The Wharton School - Academics
Wharton is well known for having an excellent Finance program, and the Entrepreneurship, Marketing, Strategy and Operations majors are also popular with students.
Wharton follows a hybrid teaching model, some classes are case based, others are lecture based, and many are a combination of both methods. Cases are often used to illustrate concepts that may be taught by lecture or textbook reading. Marketing and Strategy classes are generally more case and discussion based than Statistics or Finance would be. Advanced classes in all disciplines will often include cases.
The Wharton academic program focuses on skills and technical abilities. Even a marketing or strategy class will require “running the numbers " and most students have strong quantitative background and skills. Upon graduation from Wharton, every student should have the skills to run a basic statistics regression or build a financial model, which tends to make Wharton graduates immediately useful in the work force.
Curriculum
The Wharton curriculum starts with a Pre-Term session before a new student's first year of official classes. Every student follows the same core curriculum during first year, and then selects a major program of study for the second year of elective classes.

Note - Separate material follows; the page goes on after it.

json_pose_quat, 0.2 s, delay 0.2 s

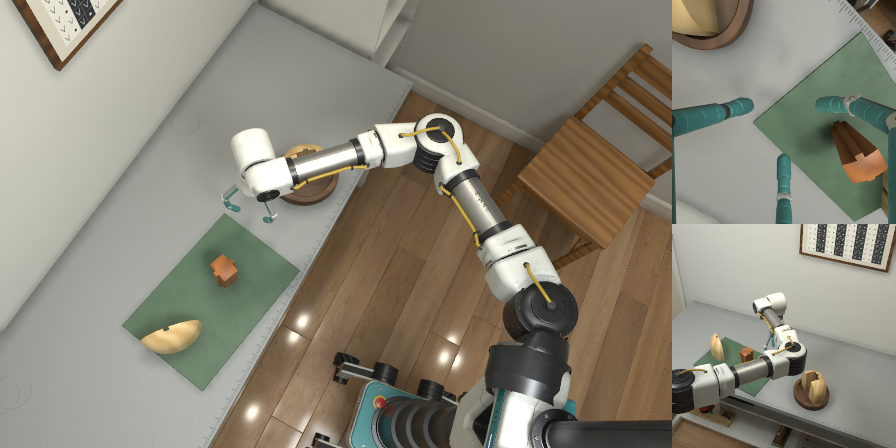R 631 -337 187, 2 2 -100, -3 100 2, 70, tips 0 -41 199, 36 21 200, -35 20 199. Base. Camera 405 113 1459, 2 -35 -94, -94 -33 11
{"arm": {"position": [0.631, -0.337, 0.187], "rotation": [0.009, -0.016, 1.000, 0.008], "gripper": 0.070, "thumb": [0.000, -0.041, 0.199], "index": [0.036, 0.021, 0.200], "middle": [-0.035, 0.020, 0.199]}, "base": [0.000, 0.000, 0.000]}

Wharton uses an auction system for elective registration.Pre-Term
Wharton's academics start with pre-term classes for new first year students. Pre-term is now required for all incoming Wharton students, while in the past it was optional. The curriculum consists of "Math camp " which prepares students with rusty calculus skills for the mathematics qualifying exam every student must pass. There are additional introductory courses in Accounting, Statistics and Economics to prepare new students for the demanding first year curriculum. None of the courses are graded or count towards a students' overall GPA.
First Year: Core Curriculum
Every Wharton student is assigned to a "Cohort" of about 60 fellow students in the program. The cohort attends all classes during the first year together, and is a social base to begin to navigate the large student body. Cohorts have officers to manage career information, social activities and even a "historian " to write humorous cohort news for the student paper.
Wharton encourages all students to follow the core curriculum along with their cohort, although it is possible to waive some classes if a student has undergraduate credits in the same discipline. All students must attend the core leadership class with their cohort. The classes are either semesters or quarters in duration, and offer the full range of MBA course offerings.
Learning Teams are a further subset of the Cohort, and each student is assigned to a group of 5 or 6 to work on group projects together. The Learning Team consists of a representative mix of male, female and international students. Because Learning Teams are assigned, the interpersonal dynamics are hard to predict. Learning Teams can bond closely and continue friendships into second year, or be incredibly dysfunctional. Either way, it's a great way to learn how to work together in a team, and exposes students to a group they may not otherwise know well.
Second Year: Majors and Electives
Most students choose a major in the second year of classes. For many students, the major naturally emerges from the choice of electives the student is interested in. It is also possible to have a dual major or an individualized major.
Electives are more advanced or in depth classes in Marketing, Strategy, Operations, Finance, Entrepreneurship, Legal Studies, and Ethics as well as a few cross-registered classes that deal with more than one academic area.
The Auction System
Many students have a great deal of anxiety over Wharton’s auction system for elective course registration. Each student is assigned a set number of points to use in the auction, and points are added for each class that is completed. In general, the more popular classes can "sell " for a vast number of points, especially during second semester. Speculation in the auction is a fun recreational activity for some students, to the vast annoyance of other students.The best advice for the course auction is to determine what electives you most desire, and bid accordingly. Bidding for the classes you want during the first round of bidding is the best strategy. Popular classes usually have a brief "bubble" in value during the middle rounds of bidding. Wharton offers a detailed history of bidding for each course, which allows students to have a rough idea of the "market value " of each class.